John muttered a curse under his breath. Think, accommodate this asshole’s massive ego if that’s what it takes. He had destroyed many people, but rarely had someone been so fragile before him, so absolutely in need, and by extension (ironically), so innocent. Looking down at him, he suddenly viewed Vincent as something other than an asshole, something beyond judgement. An animal that lacked concepts like reason or remorse. Just something that suffered, and wanted, and needed, and that he was charged with treating according to its nature. “Marquis de Gramont,” John said calmly but forcefully, and, even though it wasn’t true, “Autem Imperator.” Please don’t pass out, he thought. Please don’t die on me. “Regarde-moi et respire. [Look at me and breathe.]” He pressed a hand into each of his shoulders, physically stopping the shaking. Physical contact, but more dignified than the hug he wished he could offer, hopefully less likely to make Vincent feel pathetic. He let his face go flat and his voice perfectly monotone, neither pitying nor dismissive, but simply a statement of fact. “Tu vas bien. Je ne vais pas te faire de mal. Ce à quoi vous survivez actuellement est extrêmement difficile. Tu te débrouilles bien. Je ne vais pas mentir, je déteste tes tripes, mais tu ne devrais pas être obligé d’être dans cette position. Cela me fait chier aussi. Alors je ne vais pas te laisser mourir. Je veux que tu ailles bien et je ferai en sorte que cela se produise. [You’re okay. I’m not going to hurt you. What you’re surviving right now is extremely difficult. You’re doing well. I won’t lie, I hate your guts, but you shouldn’t have to be in this position. It pisses me off too. So I’m not gonna let you die. I want you to be okay and I will make that happen.]”
He half expected Vincent to spit insults again, but he just stared, unable to respond. It may have been his imagination, but he thought he saw Vincent’s eyes glaze slightly, pinprick pupils finally swelling open. Leaving one hand on his shoulder, John pulled the coat over his body, arranged it into place, and resumed the firm pressure on his shoulders. A human simulation of a weighted blanket. For a moment, he shivered even more violently, adjusting to the heat, and then let out an exhale as the peak of the terror began to subside.
Then those insults began to come. “This is exactly why I hate you. This sickeningly sweet nonsense that you spout. It makes me depressed to look at you. You say this - this fairy tale merde [shit], like you’re noble. But the world doesn’t work that way. It’s an affront to my intelligence. There’s no mercy waiting for you.”
“Maybe not. But there is for you. Even if I have to make sure of it myself.”
“I - “ his voice gave out into a sob and he turned his entire head away, into the cushions.

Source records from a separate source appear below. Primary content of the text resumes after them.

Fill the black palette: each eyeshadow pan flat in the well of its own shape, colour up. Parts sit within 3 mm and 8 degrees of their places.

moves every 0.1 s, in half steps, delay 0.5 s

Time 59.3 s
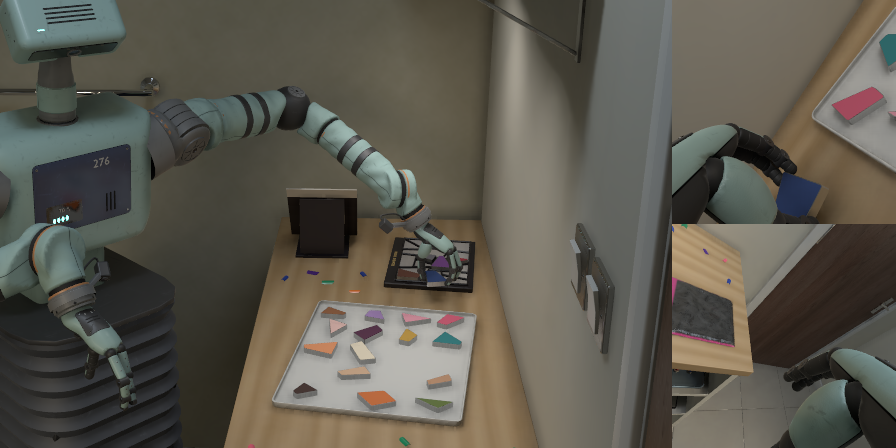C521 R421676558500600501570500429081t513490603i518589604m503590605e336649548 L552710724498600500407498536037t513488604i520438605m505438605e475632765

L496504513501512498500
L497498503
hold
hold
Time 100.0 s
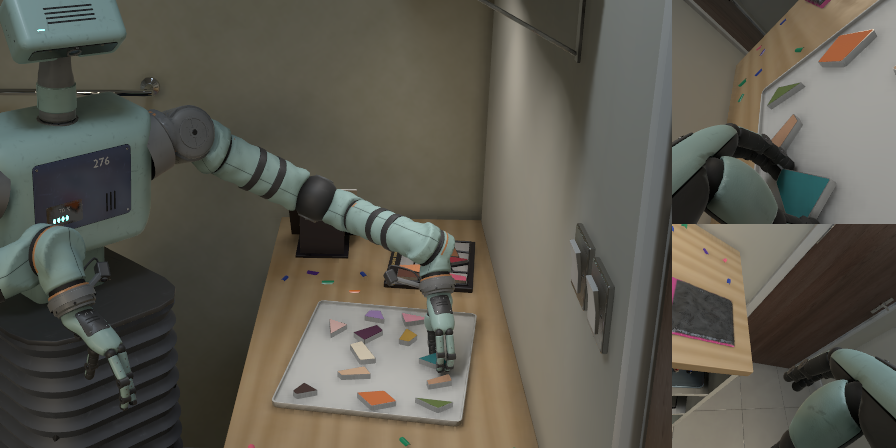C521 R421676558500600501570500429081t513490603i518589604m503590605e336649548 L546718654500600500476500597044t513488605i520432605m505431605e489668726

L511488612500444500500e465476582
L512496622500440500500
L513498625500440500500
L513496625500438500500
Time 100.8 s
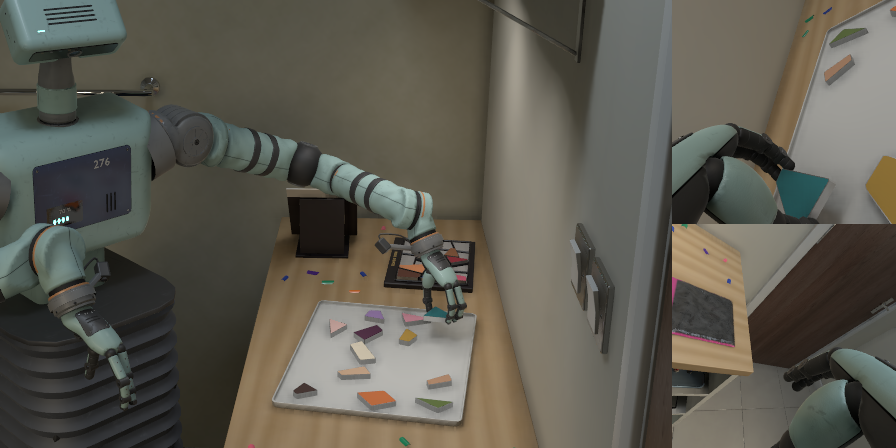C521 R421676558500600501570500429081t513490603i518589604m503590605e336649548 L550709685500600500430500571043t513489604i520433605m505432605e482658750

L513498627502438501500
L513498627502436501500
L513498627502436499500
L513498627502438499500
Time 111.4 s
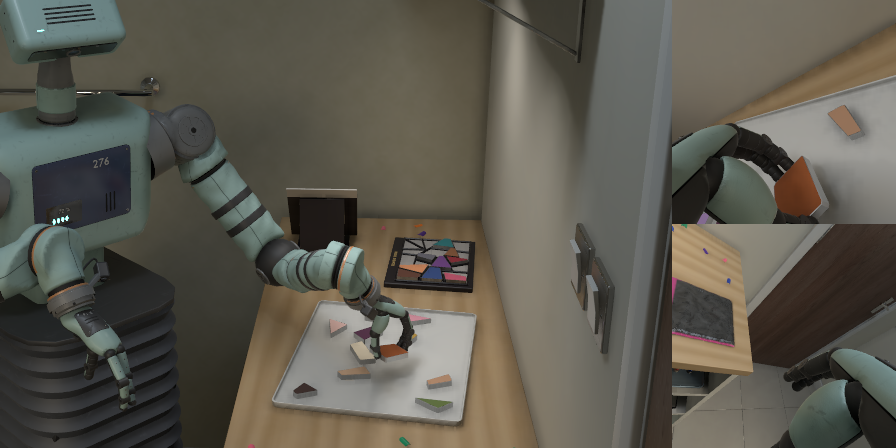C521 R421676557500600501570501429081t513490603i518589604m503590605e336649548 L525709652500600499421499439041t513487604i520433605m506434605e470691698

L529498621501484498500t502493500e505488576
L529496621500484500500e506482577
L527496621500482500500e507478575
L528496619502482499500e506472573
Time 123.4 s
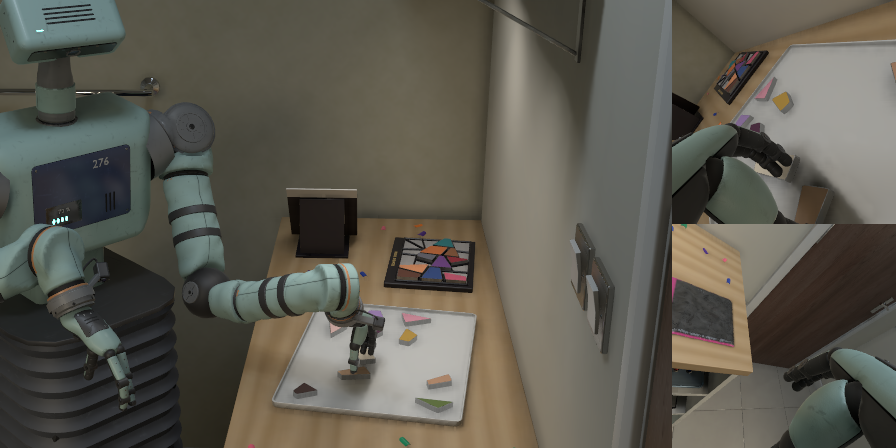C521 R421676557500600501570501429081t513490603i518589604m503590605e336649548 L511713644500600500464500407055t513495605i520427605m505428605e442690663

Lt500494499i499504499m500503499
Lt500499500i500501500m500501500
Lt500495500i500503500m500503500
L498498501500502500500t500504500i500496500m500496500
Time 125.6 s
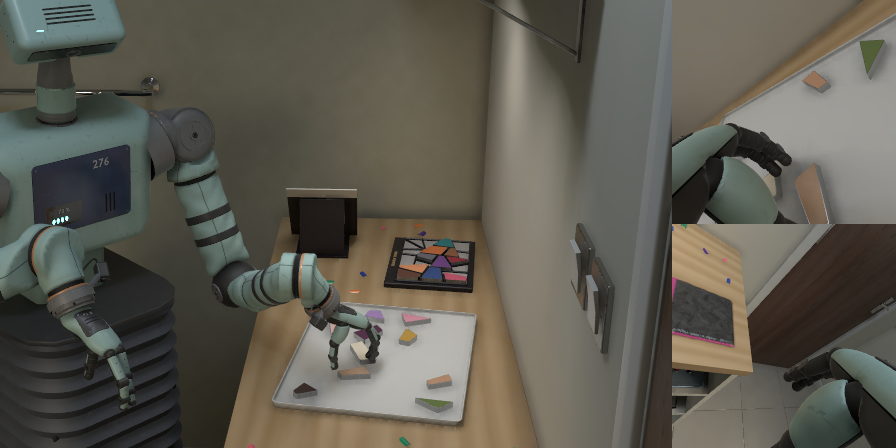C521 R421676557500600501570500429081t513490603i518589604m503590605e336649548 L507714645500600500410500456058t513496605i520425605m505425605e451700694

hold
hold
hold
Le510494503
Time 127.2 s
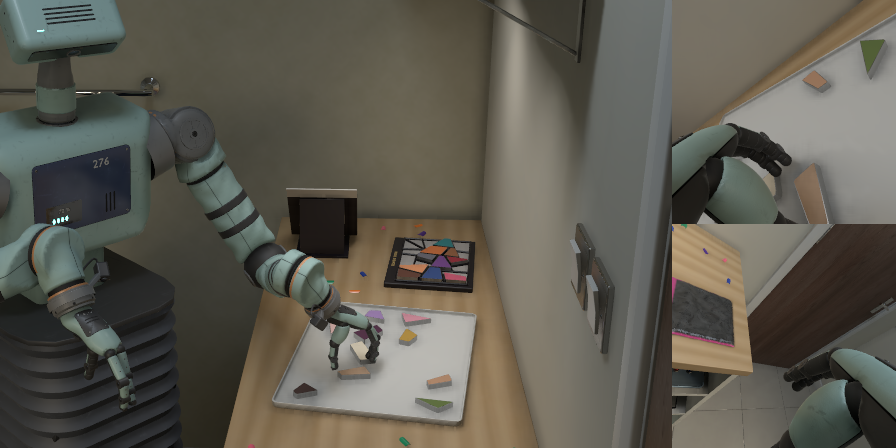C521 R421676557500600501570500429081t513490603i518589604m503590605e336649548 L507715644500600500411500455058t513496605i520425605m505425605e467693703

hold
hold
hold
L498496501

Heavy, sparkling droplets clinging to eyelashes, half-parted, twisted-up lips pressed into the fabric, the most wrenching sounds… He looked beautiful crying, and that thought did not belong in John’s head. He averted his eyes respectfully, partly so the Marquis would be free to turn back towards him if he wanted, and partly to avoid feeding whatever god-forsaken thing had just reared its head inside him.
They sat that way a long time, in silence, Vincent’s shoulders shuddering under the rock of John’s weight, sobs escaping a torn-open chest.
And as the Marquis’ muscles finally relaxed, John felt something. He felt something for this mess of barely restrained malice and misery pinned underneath him. An urgency, all through his body, his own heart taking flight as Vincent’s came to rest. I want you to be okay and I will make that happen, he had said. That was true.
It was then that John knew he was fucked.